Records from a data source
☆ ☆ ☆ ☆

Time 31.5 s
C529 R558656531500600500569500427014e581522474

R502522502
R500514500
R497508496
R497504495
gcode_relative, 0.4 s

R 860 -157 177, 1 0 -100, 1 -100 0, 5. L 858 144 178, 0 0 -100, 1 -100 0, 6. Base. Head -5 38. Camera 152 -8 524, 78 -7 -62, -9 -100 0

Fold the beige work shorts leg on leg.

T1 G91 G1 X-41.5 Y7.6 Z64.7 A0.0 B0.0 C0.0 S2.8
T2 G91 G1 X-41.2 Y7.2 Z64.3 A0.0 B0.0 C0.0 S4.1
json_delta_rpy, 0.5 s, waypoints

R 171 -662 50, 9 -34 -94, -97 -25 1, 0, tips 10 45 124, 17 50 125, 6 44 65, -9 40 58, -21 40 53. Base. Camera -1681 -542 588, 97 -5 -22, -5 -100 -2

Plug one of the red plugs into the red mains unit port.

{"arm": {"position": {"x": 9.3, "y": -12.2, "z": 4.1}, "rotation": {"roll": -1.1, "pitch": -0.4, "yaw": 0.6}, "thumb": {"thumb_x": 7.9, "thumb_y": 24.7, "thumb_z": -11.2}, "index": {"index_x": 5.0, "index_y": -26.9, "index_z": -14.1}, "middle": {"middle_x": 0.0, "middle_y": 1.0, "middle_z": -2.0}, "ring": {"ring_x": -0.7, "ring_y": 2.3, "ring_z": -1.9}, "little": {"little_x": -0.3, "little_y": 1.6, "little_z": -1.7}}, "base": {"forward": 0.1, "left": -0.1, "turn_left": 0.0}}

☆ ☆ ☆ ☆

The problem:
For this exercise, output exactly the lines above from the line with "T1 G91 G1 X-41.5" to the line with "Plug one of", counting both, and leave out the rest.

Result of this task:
T1 G91 G1 X-41.5 Y7.6 Z64.7 A0.0 B0.0 C0.0 S2.8
T2 G91 G1 X-41.2 Y7.2 Z64.3 A0.0 B0.0 C0.0 S4.1
json_delta_rpy, 0.5 s, waypoints

R 171 -662 50, 9 -34 -94, -97 -25 1, 0, tips 10 45 124, 17 50 125, 6 44 65, -9 40 58, -21 40 53. Base. Camera -1681 -542 588, 97 -5 -22, -5 -100 -2

Plug one of the red plugs into the red mains unit port.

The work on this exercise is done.